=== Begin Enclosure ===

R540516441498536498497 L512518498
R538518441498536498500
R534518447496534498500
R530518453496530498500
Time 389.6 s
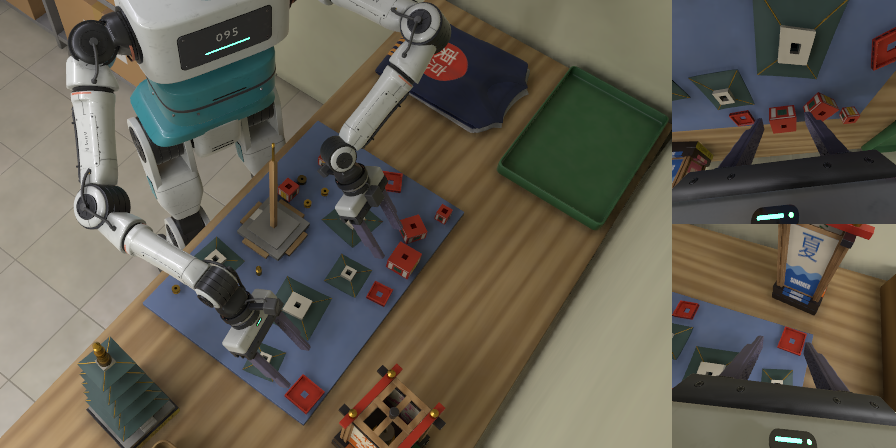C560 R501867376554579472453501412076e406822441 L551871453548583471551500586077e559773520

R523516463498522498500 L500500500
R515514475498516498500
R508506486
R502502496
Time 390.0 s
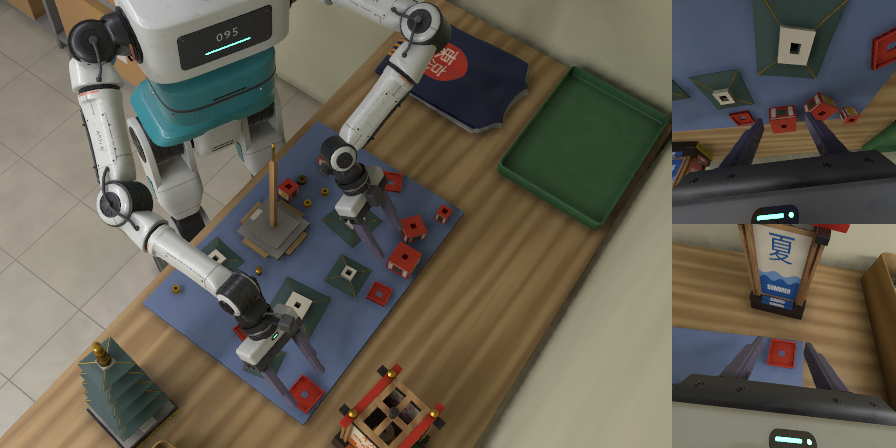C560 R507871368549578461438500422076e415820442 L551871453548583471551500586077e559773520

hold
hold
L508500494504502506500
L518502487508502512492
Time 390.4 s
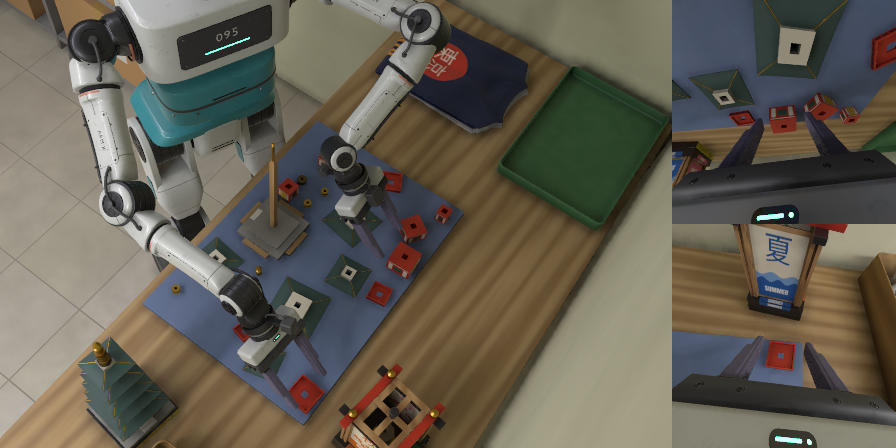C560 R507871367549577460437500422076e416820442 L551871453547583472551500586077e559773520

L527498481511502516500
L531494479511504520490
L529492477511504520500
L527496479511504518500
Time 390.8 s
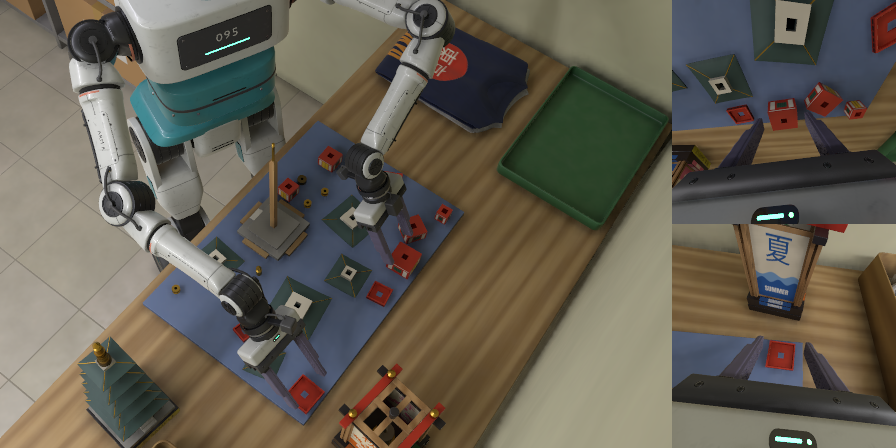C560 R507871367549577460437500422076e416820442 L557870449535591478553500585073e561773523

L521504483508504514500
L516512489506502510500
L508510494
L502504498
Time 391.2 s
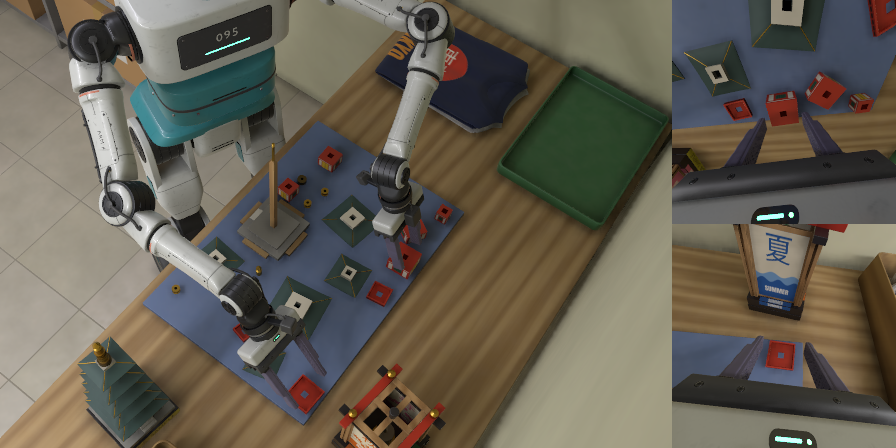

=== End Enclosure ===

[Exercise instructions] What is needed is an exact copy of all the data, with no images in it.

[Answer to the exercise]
R540516441498536498497 L512518498
R538518441498536498500
R534518447496534498500
R530518453496530498500
Time 389.6 s
C560 R501867376554579472453501412076e406822441 L551871453548583471551500586077e559773520

R523516463498522498500 L500500500
R515514475498516498500
R508506486
R502502496
Time 390.0 s
C560 R507871368549578461438500422076e415820442 L551871453548583471551500586077e559773520

hold
hold
L508500494504502506500
L518502487508502512492
Time 390.4 s
C560 R507871367549577460437500422076e416820442 L551871453547583472551500586077e559773520

L527498481511502516500
L531494479511504520490
L529492477511504520500
L527496479511504518500
Time 390.8 s
C560 R507871367549577460437500422076e416820442 L557870449535591478553500585073e561773523

L521504483508504514500
L516512489506502510500
L508510494
L502504498
Time 391.2 s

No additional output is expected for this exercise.